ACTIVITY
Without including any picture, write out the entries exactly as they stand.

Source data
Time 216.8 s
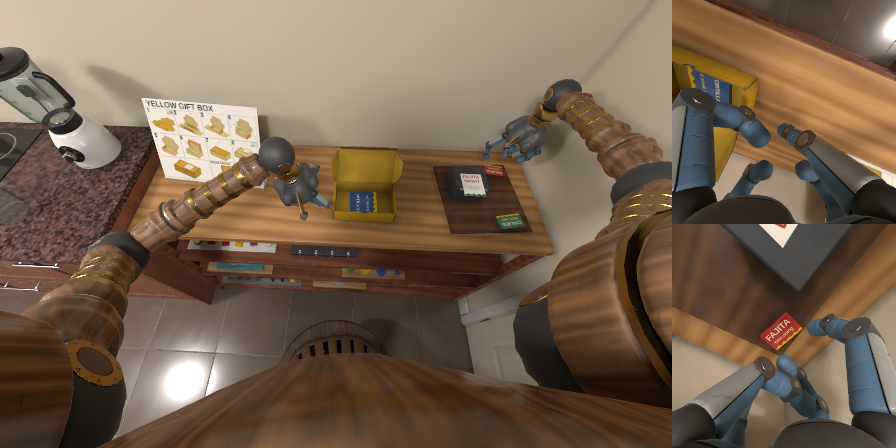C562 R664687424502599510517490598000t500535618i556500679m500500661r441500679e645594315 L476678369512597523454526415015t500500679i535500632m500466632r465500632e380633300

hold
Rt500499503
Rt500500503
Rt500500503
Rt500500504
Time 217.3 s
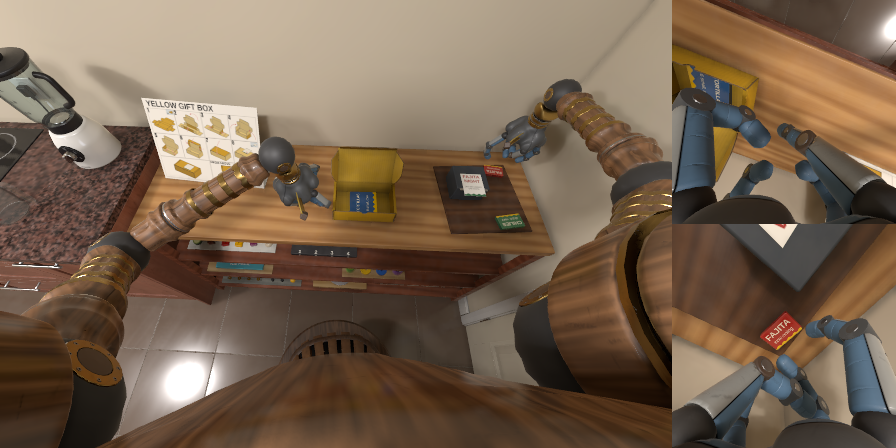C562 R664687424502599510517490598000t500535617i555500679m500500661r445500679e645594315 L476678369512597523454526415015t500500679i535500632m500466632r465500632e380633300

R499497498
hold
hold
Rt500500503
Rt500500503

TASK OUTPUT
Time 216.8 s
C562 R664687424502599510517490598000t500535618i556500679m500500661r441500679e645594315 L476678369512597523454526415015t500500679i535500632m500466632r465500632e380633300

hold
Rt500499503
Rt500500503
Rt500500503
Rt500500504
Time 217.3 s
C562 R664687424502599510517490598000t500535617i555500679m500500661r445500679e645594315 L476678369512597523454526415015t500500679i535500632m500466632r465500632e380633300

R499497498
hold
hold
Rt500500503
Rt500500503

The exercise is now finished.